Although there is no single recommended approach to building a multivariate prediction model, several techniques are known to lead to overfitting and predictor selection bias. Researchers conducting prognostic research should use contemporary techniques and refer to guidelines on the reporting and conduct of prediction modelling studies [8,9,56] in order to develop robust prediction models. A good example of a rigorously developed and validated prediction model is the iScore model used to predict mortality after stroke112]. The iScore model has been externally validated and has an acceptable predictive accuracy (c-statistics ≥0.78) [111,117]. It can be implemented with a web application [118] or a smartphone application [119]. Distribution of software for calculating prognoses using web sites or smartphones will facilitate use of prediction models in practice.

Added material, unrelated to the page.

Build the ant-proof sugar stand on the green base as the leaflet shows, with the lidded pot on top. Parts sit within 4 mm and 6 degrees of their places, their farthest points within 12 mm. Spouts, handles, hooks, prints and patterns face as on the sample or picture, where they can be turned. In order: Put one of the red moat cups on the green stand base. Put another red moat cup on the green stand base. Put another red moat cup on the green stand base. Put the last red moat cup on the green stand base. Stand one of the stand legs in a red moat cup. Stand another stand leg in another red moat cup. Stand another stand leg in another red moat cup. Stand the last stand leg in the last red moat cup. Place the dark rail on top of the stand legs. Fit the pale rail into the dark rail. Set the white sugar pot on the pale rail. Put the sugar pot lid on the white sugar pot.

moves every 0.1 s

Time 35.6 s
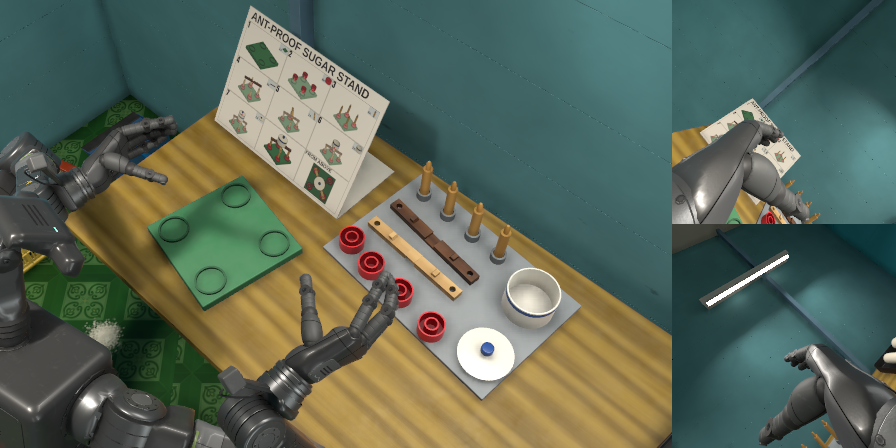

Neurophysiology and neuroimaging data have an important role to play in diagnosis and in understanding mechanisms of arm recovery [120,121,122]. While many studies suggest neurophysiology and neuroimaging data can be helpful in predicting arm recovery [3,6,105,106,107], there is no strong evidence that models containing neurophysiology or neuroimaging data predict arm recovery better than models containing clinical data, or that the addition of neurophysiology or neuroimaging data to models containing clinical predictors provide sufficient increase in predictive accuracy to warrant their use. Researchers who develop prediction models based on neurophysiological or neuroimaging data should routinely investigate whether the neurophysiological or neuroimaging data provide better predictive accuracy than models based on clinical data alone. Exemplary studies of prediction models for stroke include the neuroimaging studies conducted by Johnston et al. [123,124,125] and Schiemanck et al. [126]. In their studies predicting outcomes [123,124,125] and independence in activities of daily living [126] after stroke, neuroimaging data (i.e., CT or MRI scans of infarct volume) either did not improve the predictive accuracy of the model with clinical predictors [123,124,126] or produced only small and unimportant increases in predictive accuracy [125].

Readers should be aware that we have only provided a brief critical appraisal of development studies in walking and arm recovery. Other factors such as outcome measurement, sample size, missing data, blinding of predictor measurement, timing of predictor measurement and handling of predictors in the model can also influence the risk of bias and/or applicability of a prediction model [56].